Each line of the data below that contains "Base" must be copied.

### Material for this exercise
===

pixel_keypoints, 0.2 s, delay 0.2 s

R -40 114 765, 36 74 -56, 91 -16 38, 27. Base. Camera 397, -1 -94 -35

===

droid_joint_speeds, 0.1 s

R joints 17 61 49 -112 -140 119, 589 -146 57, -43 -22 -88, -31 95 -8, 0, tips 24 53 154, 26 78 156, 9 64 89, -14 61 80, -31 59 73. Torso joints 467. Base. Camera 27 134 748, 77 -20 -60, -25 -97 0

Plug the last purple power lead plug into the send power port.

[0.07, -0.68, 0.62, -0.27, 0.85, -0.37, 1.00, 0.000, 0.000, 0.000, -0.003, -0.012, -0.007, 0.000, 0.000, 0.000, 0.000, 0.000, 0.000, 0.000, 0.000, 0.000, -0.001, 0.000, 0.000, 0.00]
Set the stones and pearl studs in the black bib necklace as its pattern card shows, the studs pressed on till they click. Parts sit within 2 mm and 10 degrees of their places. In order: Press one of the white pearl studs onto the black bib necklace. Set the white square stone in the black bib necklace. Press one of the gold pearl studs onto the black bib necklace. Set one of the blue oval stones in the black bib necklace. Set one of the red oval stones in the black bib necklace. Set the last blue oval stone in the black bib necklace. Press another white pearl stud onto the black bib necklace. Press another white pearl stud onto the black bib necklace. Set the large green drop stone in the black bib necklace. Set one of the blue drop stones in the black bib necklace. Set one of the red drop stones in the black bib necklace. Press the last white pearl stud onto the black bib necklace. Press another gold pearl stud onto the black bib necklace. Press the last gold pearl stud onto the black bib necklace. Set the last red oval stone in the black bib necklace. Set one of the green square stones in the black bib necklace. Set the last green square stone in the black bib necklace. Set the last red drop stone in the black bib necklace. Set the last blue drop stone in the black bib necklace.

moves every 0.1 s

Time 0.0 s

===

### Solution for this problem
R -40 114 765, 36 74 -56, 91 -16 38, 27. Base. Camera 397, -1 -94 -35
R joints 17 61 49 -112 -140 119, 589 -146 57, -43 -22 -88, -31 95 -8, 0, tips 24 53 154, 26 78 156, 9 64 89, -14 61 80, -31 59 73. Torso joints 467. Base. Camera 27 134 748, 77 -20 -60, -25 -97 0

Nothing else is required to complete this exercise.